Case in point: I recently built out a GPU-powered voxel raycasting system in Unity. AI was instrumental:

  1. Helped figure out efficient GPU visualization (Graphics.RenderPrimitives) when standard methods choked.
  2. Assisted in porting a Voxel DDA raycaster to a compute shader kernel.
  3. Generated boilerplate for GPU billboard rendering of hit points.
  4. Helped structure the AsyncGPUReadback process to get results back to the CPU for audio occlusion logic.
  5. Provided starting points for multi-pass compute shaders needed for path tracing visualization.

It acted like a pair programmer that knew compute shaders, HLSL, and Unity graphics APIs way better than I could recall offhand, significantly speeding up development of a complex feature.


Rays Rays Rays


The Takeaway: Janky Process, Useful Accelerator

So, yeah.
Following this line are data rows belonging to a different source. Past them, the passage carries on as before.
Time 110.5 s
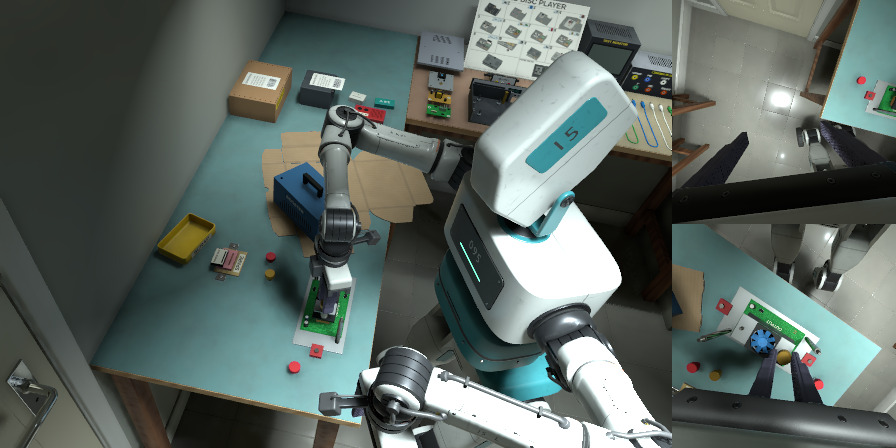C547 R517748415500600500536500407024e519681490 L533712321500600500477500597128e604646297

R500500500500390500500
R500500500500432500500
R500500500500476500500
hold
Even if “vibe coding” feels janky sometimes, AI like Gemini 2.5 is a powerful accelerator for early stage prototyping. Especially for solo devs or small teams just wanting to see if an idea has legs quickly. I could try out core mechanics in JS, a language I avoid, far faster than setting up equivalent projects from scratch, even in Unity where I’m comfortable. Getting something like the threaded A* visualizer (VibeStar), the SVO ray bouncer (VibeBounce), or even the live tunable car physics (VibeCar) running purely through prompts in a browser environment is pretty nuts.

It’s not replacing developers or deep engine work. But it’s definitely changing how fast you can slap together a proof of concept. It lets you focus more on the core game idea and less on the initial boilerplate, even if you have to wrestle the AI into shape. In regular development (like Unity), it’s less “vibe” and more “augmentation” – handling the tedious bits and providing expert knowledge on demand.

Curious if anyone else has had similar experiences fighting with, but ultimately getting results from, these tools. Let me know your thoughts.